Katharevousa (Puristic Greek), the project of purifying Greek of the last 2000 years of linguistic evolution, was a motley, incoherent, and rarely lovely thing. Some of its grammar was Attic, a lot more of it was Koine, and by accident it ended up most similar to Mediaeval Greek (purists were winding back the clock as much as  was feasible, and not much was feasible).

Nonetheless, a Frank such as OP, trying to speak Koine in Greece with Modern Greek pronunciation, would be taken for a valiant attempt to speak a somewhat over the top Katharevousa. And given how much  of a moving target Katharevousa was, they would probably get away with it too.

So 130 years ago, OP would be fêted and complimented for their excellent Greek by the elite—who would mutter to each other “Look you, the Frank speaks better Hellenic than us!” The common herd would bow and walk away, with their prejudice confirmed that the Franks speak the same gibberish as the high and mighty.

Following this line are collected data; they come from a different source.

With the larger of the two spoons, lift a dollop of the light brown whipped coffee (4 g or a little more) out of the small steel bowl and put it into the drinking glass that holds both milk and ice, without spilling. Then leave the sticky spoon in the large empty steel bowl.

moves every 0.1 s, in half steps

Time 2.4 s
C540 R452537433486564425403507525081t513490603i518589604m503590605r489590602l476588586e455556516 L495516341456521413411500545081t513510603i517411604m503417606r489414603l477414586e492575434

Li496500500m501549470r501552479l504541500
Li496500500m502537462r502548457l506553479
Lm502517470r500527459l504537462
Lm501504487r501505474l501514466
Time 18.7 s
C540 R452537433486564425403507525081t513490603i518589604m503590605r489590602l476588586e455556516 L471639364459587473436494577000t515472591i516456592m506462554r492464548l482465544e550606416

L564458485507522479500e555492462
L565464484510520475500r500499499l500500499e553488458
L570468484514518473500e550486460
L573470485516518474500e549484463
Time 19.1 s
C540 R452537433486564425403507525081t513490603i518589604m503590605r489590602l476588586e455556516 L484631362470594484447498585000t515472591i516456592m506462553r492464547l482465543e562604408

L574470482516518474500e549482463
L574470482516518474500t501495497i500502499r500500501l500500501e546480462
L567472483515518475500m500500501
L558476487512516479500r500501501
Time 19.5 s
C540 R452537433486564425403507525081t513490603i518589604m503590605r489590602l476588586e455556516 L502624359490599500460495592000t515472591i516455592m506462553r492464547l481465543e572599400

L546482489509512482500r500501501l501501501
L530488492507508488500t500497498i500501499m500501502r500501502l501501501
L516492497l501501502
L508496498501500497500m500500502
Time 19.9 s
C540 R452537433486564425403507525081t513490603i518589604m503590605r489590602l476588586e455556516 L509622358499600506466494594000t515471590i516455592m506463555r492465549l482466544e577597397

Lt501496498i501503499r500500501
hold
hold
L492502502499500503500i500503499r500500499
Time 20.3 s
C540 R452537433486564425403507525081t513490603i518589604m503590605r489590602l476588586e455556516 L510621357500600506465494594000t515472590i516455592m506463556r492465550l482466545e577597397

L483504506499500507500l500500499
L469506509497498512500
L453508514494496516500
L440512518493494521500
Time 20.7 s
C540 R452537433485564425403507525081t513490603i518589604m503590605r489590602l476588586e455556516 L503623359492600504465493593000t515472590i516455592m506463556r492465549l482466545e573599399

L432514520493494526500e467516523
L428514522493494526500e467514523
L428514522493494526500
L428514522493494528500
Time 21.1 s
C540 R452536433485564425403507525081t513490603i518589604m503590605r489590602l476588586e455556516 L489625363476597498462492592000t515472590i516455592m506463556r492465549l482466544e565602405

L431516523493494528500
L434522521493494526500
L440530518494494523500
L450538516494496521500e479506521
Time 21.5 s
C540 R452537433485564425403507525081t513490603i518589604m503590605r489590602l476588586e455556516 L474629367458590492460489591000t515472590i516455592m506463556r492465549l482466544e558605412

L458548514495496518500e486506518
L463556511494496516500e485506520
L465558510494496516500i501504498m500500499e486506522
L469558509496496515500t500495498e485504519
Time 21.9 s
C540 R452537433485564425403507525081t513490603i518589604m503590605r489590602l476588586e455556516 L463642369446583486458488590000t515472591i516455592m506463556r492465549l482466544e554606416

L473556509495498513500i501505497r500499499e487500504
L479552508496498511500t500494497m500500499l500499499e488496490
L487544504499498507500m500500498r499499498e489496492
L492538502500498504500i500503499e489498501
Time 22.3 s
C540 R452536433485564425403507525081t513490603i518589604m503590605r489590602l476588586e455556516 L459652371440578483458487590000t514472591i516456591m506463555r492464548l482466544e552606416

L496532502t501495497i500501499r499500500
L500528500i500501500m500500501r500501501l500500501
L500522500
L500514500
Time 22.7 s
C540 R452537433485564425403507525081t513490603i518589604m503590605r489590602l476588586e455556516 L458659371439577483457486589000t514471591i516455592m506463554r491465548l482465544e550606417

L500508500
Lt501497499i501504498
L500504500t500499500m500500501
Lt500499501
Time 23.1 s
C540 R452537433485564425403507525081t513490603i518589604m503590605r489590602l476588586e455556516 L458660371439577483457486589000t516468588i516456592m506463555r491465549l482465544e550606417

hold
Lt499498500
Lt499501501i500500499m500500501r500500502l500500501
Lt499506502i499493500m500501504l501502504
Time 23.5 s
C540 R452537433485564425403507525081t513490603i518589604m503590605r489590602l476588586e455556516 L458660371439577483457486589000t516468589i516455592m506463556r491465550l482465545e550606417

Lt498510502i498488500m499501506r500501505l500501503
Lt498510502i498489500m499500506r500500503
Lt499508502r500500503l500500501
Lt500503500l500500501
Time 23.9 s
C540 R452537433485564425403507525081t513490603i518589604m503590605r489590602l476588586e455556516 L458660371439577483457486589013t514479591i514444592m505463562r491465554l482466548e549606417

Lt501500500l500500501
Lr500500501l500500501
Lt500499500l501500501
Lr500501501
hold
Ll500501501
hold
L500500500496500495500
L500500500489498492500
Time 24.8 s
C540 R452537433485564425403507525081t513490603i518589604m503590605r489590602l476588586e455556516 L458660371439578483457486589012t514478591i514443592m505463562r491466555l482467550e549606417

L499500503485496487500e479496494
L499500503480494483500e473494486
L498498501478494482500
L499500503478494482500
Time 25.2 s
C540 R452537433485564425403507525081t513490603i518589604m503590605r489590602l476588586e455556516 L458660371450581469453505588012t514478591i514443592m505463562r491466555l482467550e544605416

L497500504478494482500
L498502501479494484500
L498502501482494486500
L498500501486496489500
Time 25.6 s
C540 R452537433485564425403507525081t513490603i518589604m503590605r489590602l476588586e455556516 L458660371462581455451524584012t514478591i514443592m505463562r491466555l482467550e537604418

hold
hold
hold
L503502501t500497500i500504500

80 years ago, OP would be complimented for their  excellent Greek by the establishment. Not fêted though. The more atticising versions of Katharevousa had already died out, so even the establishment would have started thinking OP odd. Since noone used Katharevousa in literature after 1900 (Cavafy doesn’t count), the intelligentsia would look askance at OP, and probably play practical jokes on them. The communists would beat OP up in an alley, convinced they were a British spy.

30 years ago, OP would have been greeted with gales of laughter. Katharevousa died 40 years ago, and it died through ridicule, as much as it did through guilt by association with the Colonels’ regime. Any survivals of Katharevousa by 1980 were jocular.

Do many modern Greeks feel a sense of failure or perhaps inferiority when compared with their ancient Greek ancestors?

The feeling has been there for a very long time. Theodore Metochites  in the 14th century lamented that the Ancients had said everything that needed to be said, so there was nothing left for his contemporaries to do. The Greek peasantry would make up stories about the pagan giants who built the inexplicable structures all around them.

The more superficial have translated the feeling of inferiority into the bombastic (“When we were building Parthenons, you guys were eating acorns”—noone that feels secure in themselves bothers to say that to Westerners). The more sensitive have had the feeling of failure gnaw at them. Dimitra Triantafyllidou’s answer does well to quite Seferis—who after all, as a professional diplomat, had plenty of opportunity to compare Greece to the West and reflect on what went wrong.

My sense is the feeling has dissipated somewhat as Greece became more integrated into Europe; there was a palpable difference I felt between my stay in 1983 and my return in 1995.